Feedback from wet lab
The results from the software for lysozyme were tested as described in the linker-screening part and evaluated as described in the enzyme modeling part. We have performed a large linker screening on 10 different lysozymes with different linkers. As the purpose of the lysozyme screen was the calibration of the software,those linkers (Table 1) were designed according to the four contributions previously mentioned. One of them was the shortest possible, one had the best possible angle, and so on.

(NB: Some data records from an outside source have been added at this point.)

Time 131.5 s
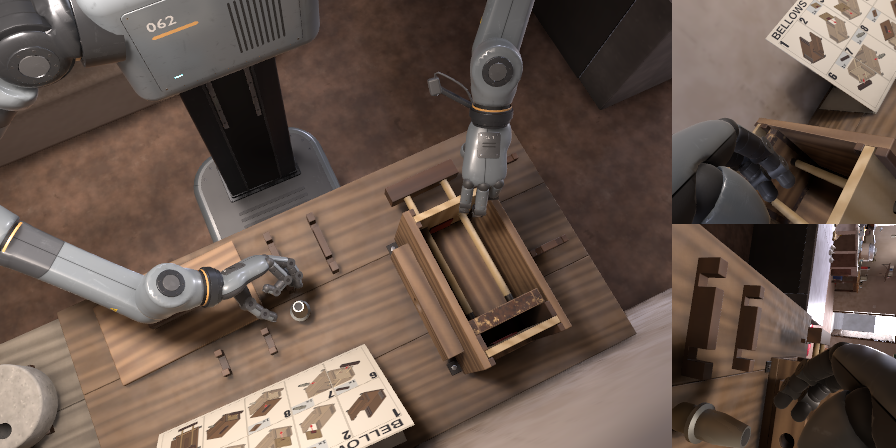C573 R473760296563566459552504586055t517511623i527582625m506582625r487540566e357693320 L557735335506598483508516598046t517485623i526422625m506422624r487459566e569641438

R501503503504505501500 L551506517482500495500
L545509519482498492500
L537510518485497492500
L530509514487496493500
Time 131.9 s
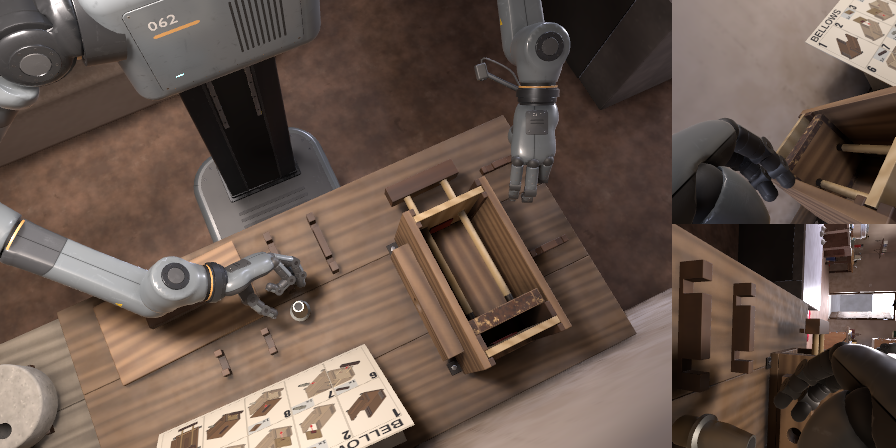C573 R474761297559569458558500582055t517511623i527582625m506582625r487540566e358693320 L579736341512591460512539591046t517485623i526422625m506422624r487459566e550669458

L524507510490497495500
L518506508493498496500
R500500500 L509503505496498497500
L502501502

Linker | Amino acid sequence | activity | length- contribution | angle- contribution | binding site contribution | distance from surface | weightingvalue after calibration | |
---|---|---|---|---|---|---|---|---|
Very good linkers | ||||||||
sgt2 | GGAEAAAKAAAHPEAAEAAAKRGTCWE | 0.7477 | 1.9205 | 6.7789 | 0.002259 | 10.525 | 114912 | |
rigid | GGAEAAAKEAAAKAAPRGKCWE | 0.9447 | ||||||
Average linkers | ||||||||
may1 | GGAEAAAKEAAAKAAAAHPEAAEAAAK EAAAKAKTAAEAAAKEAAAKARGTCWE | 0.7489 | 6.2225 | 13.19 | 0.00384 | 1095.2 | 196414 | |
ord1 | GGAEAAAKEAAAKATGDLAAEAAAKAARGTCWE | 0.956 | 4.936 | 4.639 | 0.00055708 | 220.8 | 27985 | |
ord3 | GGAEAAAKEAAAKASLPAAAEAAAKEAAAKRGTCWE | 1.390 | 4.949 | 7.116 | 0.000545 | 261.2 | 28557 | |
Short linkers | ||||||||
sho1 | GGRGTCWE | 0.7087 | ||||||
sho2 | GGAEAAAKRGTCWE | 0.5743 | ||||||
flexible linker | GGSGGGSGRGKCWE | 0.6851 | ||||||
linear lysozyme | no linker | 0.7039 |
In figures 7 and 8 one can compare the modeled structure of the linker to the predicted path of the software. The lysozyme is oriented nearly in the same directions.
In the end we obtained a ranking of the in vitro tested linkers from the linker-screening and chose the parameters $\alpha, \beta, \gamma, \delta$ of the weighting function so that the ranking from the software represented the ranking from the assays. These values were at first fitted, so that the ranking predicted by the software resembles. But this could not work out perfectly because for example may1 linker was worse in every contribution than sgt2 but was tested better. The final values, $\alpha = 1.85 * 10 ^{-6}, \beta = 0.57 , \gamma = 50.8 * 10^6$, set up a function that could reproduce the ranking oberved in the wetlab experiments.
Discussion
The software described here allowed us to design rigid linkers with well-defined angles. This represents a major advance compared to previous approaches like [2] as these linkers can circularize any protein of known structure with any complex geometry. The feedback between the modeling and the experiment work on lysozyme activity was a crutial step in the development of the software. It allowed the testing of our approach and the calibration of the contribution of different features of the linkers to heat stability. This calibration was performed on one enzyme, and can improve in the future with the testing of more enzymes. This will also be refined thanks to a complete modeling and analysis of protein structures with linkers.
References
[1] Thornton, J.M. & Sibanda, B.L. Amino and carboxy-terminal regions in globular proteins. Journal of molecular biology 167, 443-460 (1983).
[2] Wang, C.K.L., Kaas, Q., Chiche, L. & Craik, D.J. CyBase: A database of cyclic protein sequences and structures, with applications in protein discovery and engineering. Nucleic Acids Research 36, (2008).